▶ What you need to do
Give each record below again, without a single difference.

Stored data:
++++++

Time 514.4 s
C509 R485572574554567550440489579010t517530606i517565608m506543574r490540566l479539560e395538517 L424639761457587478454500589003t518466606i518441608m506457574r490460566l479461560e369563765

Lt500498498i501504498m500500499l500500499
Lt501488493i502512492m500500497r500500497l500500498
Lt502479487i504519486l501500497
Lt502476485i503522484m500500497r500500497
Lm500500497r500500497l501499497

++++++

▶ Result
Time 514.4 s
C509 R485572574554567550440489579010t517530606i517565608m506543574r490540566l479539560e395538517 L424639761457587478454500589003t518466606i518441608m506457574r490460566l479461560e369563765

Lt500498498i501504498m500500499l500500499
Lt501488493i502512492m500500497r500500497l500500498
Lt502479487i504519486l501500497
Lt502476485i503522484m500500497r500500497
Lm500500497r500500497l501499497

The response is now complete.